Croire que l'islamisme est anticapitaliste est mal le connaître. Il est un antihumanisme viscéral, un fascisme même. N'oublions pas que le mouvement islamiste dans son ensemble était une riposte capitaliste contre la pensée socialiste arabe, contre la laïcisation du monde arabe! Le voile d'Ilham a dévoilé Besancenot aux électeurs. Tant mieux !

Aucun esprit non pollué ne peut admettre que les femmes choisissent librement leur aliénation.

Hamid Zanaz est l'auteur de L'Impasse islamique, la religion contre la vie, préface de Michel Onfray, Les Editions libertaires, 2009.
 
Et pour finir, mon sentiment personnel.

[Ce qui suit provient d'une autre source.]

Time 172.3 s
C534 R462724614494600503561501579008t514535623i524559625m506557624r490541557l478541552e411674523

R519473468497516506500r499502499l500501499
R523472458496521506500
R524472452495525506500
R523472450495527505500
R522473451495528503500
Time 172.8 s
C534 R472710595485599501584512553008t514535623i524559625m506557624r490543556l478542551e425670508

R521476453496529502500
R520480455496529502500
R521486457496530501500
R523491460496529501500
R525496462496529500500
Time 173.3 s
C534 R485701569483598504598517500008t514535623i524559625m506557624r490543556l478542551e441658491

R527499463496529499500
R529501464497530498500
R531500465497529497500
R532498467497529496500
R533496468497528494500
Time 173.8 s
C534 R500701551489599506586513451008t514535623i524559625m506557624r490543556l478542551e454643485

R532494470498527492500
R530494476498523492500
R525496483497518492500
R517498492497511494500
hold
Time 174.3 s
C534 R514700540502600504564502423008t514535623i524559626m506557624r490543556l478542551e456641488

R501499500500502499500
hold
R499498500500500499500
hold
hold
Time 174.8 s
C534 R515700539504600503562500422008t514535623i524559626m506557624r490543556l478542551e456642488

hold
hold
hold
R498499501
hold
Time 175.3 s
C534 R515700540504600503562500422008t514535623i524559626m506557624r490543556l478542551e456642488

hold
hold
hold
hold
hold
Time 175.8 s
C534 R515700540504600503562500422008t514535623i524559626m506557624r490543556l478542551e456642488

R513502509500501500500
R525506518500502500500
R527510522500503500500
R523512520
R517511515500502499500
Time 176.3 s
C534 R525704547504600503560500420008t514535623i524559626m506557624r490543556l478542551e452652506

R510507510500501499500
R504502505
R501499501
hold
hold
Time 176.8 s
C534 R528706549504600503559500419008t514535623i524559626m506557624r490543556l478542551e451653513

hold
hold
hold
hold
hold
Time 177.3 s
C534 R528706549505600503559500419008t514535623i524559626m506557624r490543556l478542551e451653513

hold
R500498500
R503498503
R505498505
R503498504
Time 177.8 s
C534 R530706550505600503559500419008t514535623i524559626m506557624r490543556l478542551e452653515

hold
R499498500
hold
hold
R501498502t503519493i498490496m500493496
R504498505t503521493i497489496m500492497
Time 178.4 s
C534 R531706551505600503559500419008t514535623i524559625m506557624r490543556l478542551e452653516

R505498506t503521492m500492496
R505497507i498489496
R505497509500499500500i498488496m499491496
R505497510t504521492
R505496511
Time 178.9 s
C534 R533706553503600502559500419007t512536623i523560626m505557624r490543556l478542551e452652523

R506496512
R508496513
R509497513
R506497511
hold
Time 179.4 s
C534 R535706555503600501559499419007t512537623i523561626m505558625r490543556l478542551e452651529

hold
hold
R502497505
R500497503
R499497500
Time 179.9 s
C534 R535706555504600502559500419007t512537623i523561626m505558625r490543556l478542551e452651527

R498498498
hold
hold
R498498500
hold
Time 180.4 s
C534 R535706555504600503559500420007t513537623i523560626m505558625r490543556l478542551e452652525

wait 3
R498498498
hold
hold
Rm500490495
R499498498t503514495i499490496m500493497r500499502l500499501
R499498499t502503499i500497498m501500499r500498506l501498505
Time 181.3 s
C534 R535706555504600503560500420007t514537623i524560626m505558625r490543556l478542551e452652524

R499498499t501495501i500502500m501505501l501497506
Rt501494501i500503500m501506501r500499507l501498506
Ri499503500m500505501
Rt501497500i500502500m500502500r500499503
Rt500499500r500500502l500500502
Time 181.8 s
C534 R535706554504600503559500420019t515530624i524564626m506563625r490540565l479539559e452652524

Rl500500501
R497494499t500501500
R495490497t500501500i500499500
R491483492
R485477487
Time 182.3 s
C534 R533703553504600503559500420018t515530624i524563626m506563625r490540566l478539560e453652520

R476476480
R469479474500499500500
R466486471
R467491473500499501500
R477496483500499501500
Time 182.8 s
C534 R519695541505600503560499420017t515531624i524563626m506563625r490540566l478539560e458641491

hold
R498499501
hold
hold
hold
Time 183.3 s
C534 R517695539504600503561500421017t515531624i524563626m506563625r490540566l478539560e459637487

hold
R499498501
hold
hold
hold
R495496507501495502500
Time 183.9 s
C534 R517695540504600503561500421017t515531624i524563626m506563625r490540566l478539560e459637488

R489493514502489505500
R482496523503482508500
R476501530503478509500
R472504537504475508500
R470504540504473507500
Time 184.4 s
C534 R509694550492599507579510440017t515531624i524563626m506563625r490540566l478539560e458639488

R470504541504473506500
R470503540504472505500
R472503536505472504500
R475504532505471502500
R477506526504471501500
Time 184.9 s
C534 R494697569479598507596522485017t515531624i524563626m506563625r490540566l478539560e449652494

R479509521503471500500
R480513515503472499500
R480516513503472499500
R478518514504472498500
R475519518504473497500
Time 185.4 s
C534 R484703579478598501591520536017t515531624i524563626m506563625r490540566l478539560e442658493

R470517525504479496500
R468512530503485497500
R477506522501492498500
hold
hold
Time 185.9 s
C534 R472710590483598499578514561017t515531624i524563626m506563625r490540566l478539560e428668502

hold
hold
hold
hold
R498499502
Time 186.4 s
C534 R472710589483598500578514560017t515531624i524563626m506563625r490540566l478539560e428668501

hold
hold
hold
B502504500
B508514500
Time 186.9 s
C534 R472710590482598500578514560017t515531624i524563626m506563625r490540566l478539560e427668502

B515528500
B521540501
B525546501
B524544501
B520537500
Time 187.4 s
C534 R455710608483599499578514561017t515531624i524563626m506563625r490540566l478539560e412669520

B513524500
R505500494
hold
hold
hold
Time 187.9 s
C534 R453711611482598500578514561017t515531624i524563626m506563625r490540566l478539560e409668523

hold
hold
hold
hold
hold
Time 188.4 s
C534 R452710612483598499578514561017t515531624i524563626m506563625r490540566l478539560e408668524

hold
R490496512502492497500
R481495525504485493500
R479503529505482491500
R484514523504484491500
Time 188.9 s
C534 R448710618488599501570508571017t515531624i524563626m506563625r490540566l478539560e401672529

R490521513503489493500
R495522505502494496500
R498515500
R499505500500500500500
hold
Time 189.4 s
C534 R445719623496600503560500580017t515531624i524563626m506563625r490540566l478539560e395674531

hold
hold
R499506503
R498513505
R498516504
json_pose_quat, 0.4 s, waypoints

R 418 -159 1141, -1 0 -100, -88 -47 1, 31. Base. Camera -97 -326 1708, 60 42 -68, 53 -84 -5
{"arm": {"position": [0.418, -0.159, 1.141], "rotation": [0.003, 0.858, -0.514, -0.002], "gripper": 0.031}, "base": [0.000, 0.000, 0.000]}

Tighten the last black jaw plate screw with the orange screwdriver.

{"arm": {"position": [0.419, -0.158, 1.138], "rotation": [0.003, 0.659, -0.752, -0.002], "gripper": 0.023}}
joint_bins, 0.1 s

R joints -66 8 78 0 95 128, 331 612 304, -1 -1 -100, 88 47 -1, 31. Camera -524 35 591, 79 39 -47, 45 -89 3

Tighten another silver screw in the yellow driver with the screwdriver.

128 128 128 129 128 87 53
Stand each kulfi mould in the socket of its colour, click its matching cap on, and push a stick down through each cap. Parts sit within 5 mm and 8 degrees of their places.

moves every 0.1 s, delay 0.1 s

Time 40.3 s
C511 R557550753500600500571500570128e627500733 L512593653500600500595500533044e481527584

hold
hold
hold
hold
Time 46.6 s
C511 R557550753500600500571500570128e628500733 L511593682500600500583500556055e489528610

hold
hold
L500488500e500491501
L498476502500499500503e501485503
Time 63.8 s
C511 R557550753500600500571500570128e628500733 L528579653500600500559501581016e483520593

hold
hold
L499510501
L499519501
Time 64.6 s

La pétasse qui remplace Fadela A à la tête (mais y en a-t-il une ?) de NPNS a déclaré vouloir porter plainte contre le NPA pour antilaïcisme, antiféminisme et antirépublicanisme. Alors qu'elle commence par apprendre ce qu'est cette république et sa constitution. Celle-ci autorise toute opinion et son expression dans des limites qu'il appartient à la justice d'apprécier. Dans ce pays, il est autorisé d'être monarchiste et de le dire. Il est autorisé d'être pour une religion d'Etat et de le dire. Il est autorisé de ne pas être féministe et de le dire.